AnsweredAssumed Answered

Coldfire DIVU, DIVS, REMU, REMS Execution Time

Question asked by TomE on Apr 5, 2017
Latest reply on Jul 13, 2017 by TomE

This is a question that should have been asked and answered a decade or more ago. If I'm lucky, someone has already measured this properly.


With embedded processors it is always a good idea to avoid the "divide" instructions if you need performance. They're necessarily slow [1].


I was trying to speed some code up on an MCF5235, and noticed a whole lot of divide operation. So I optimised the code to reduce the number - and the code got SLOWER as a result. So maybe they're not as slow as I though.


Time to hit the Reference Manuals. But like almost every time I do this, it seems the answer I find depends on WHICH manual I read. I don't know if the differences I'm finding are due to actual differences in the CPU implementation, or whether these are cut-and-paste problems with the manuals.


I've found three slightly different answers to these questions:


"Version 3 Coldfire Core User's Manual", "MCF5485RM.pdf"

DIVS.W, DIVU.W: 20 clocks. DIVS.L, DIVU.L, REMS.L, REMU.L: 35 clocks.


"MCF5329RM.pdf", "MCF54455RM.pdf", "MCF52277RM.pdf"

DIVS.W, DIVU.W: 20 clocks. DIVS.L, DIVU.L, REMS.L, REMU.L: <=35 clocks.


"MCF5235RM.pdf", and ditto for  MCF5271, 13, 70, 71, 75, 82

DIVS.W[1], DIVU.W[1]: 20 clocks. DIVS.L[1], DIVU.L[1], REMS.L[1], REMU.L[1]: <=35 clocks.

Note 1: For divide and remainder instructions the times listed represent the worst-case timing.
Depending on the operand values, the actual execution time may be less.


The latter one should have "<=20 as well as "<=35" to be consistent, which make me think the above differences are just due to edits in the different versions of the manuals and not in the actual chips. Or not. I don't know.


Does anyone know the dependency on the "operand values"?

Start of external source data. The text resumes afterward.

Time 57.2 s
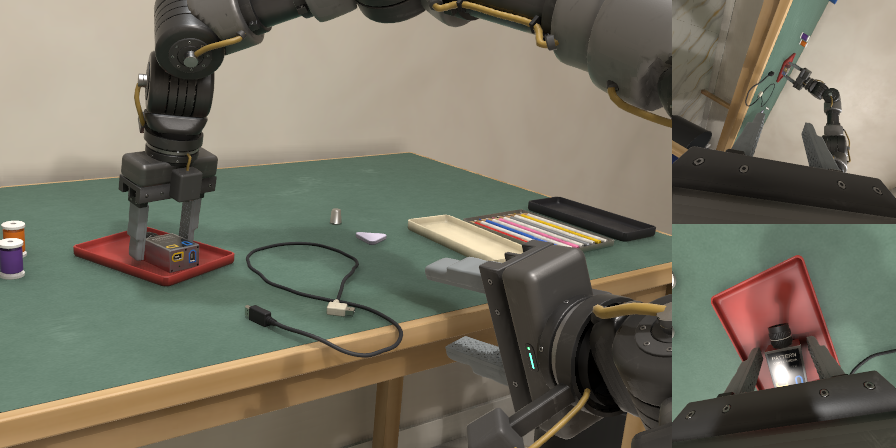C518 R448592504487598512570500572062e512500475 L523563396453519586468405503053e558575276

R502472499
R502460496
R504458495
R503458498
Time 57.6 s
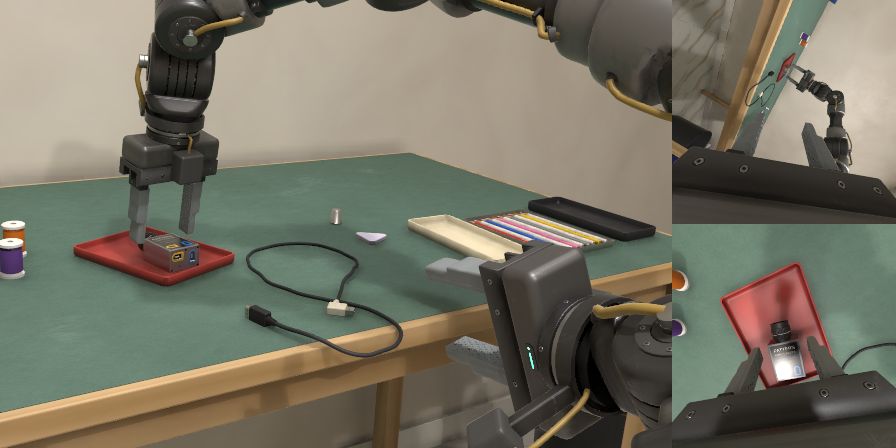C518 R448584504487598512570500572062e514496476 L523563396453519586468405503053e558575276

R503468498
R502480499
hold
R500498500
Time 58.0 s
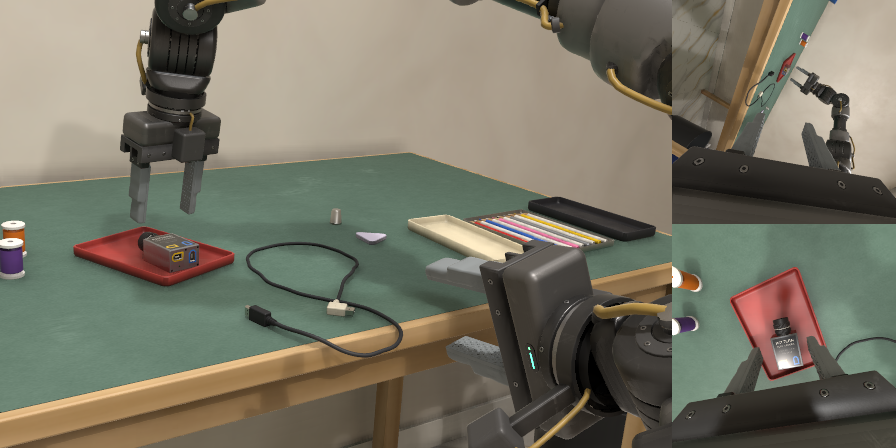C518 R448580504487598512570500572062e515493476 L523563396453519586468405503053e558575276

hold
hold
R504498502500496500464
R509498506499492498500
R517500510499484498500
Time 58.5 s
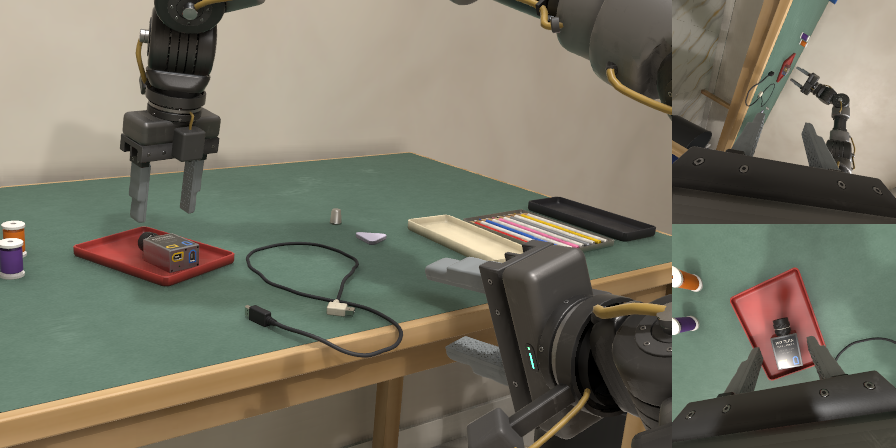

Has anyone actually MEASURED the execution times of these instructions with different "operand values" to see which ones cause any "early exit"? I'm guessing "1 / 1" might run faster than one that has lots more bits, but which ones?


Note 1: Those of us who grew up with the MC68000 were particularly sensitive to this. The MC68000, running between 8MHz and a maximum of 20MHz took UP TO 158 clock cycles to calculate DIVS. MUL took up to 70 clocks, so we (and good compilers) avoided that as well. The Coldfire is way faster than that (less cycles and faster clock).


The above code is interesting. It shows how complicated the timing can be depending on the operands. It says the Divide operations take 10 clocks for overflow and 76-136 for DIVU, and 18 for overflow and 122-156 for DIVS. That's interesting because it flatly contradicts the MC68000 Reference Manual's assertion that "The divide algorithm used by the MC68000 provides less than 10% difference between the best- and worst-case timings".